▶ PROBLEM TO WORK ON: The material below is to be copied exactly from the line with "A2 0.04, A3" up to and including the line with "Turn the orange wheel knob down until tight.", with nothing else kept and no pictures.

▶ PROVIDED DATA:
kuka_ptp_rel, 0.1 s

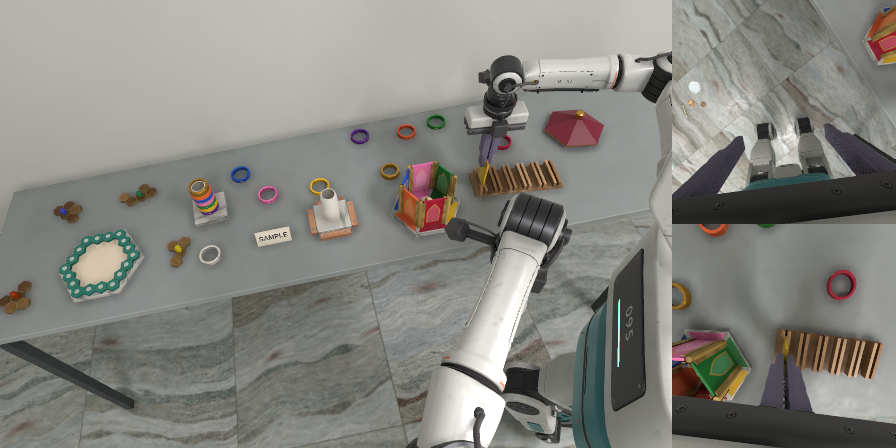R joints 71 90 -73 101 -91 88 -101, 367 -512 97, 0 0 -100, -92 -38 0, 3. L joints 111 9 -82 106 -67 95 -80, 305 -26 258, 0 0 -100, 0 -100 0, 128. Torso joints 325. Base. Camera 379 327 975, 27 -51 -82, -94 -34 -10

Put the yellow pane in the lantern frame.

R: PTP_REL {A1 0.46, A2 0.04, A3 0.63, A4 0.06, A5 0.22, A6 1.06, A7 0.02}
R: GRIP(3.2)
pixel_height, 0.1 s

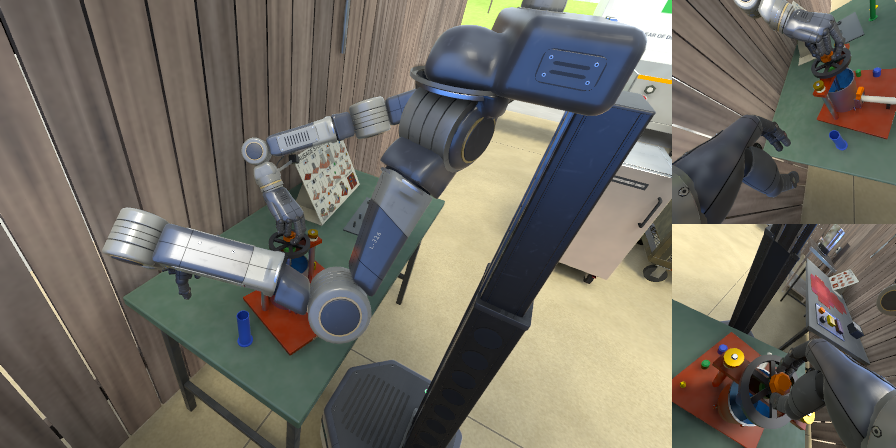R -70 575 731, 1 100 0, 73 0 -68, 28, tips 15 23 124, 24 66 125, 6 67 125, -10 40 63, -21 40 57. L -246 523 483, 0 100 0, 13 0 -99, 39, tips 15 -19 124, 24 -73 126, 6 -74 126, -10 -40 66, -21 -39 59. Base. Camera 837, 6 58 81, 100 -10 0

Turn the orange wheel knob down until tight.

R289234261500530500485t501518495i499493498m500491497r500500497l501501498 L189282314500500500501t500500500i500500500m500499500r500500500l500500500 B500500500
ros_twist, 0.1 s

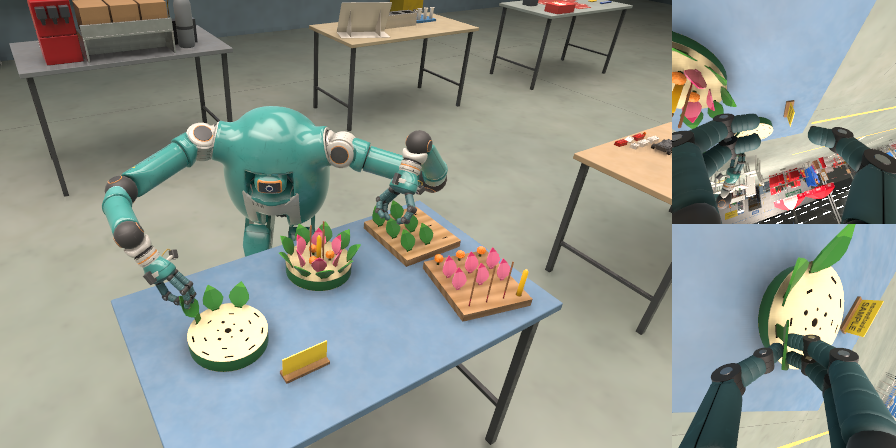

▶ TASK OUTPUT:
R: PTP_REL {A1 0.46, A2 0.04, A3 0.63, A4 0.06, A5 0.22, A6 1.06, A7 0.02}
R: GRIP(3.2)
pixel_height, 0.1 s

R -70 575 731, 1 100 0, 73 0 -68, 28, tips 15 23 124, 24 66 125, 6 67 125, -10 40 63, -21 40 57. L -246 523 483, 0 100 0, 13 0 -99, 39, tips 15 -19 124, 24 -73 126, 6 -74 126, -10 -40 66, -21 -39 59. Base. Camera 837, 6 58 81, 100 -10 0

Turn the orange wheel knob down until tight.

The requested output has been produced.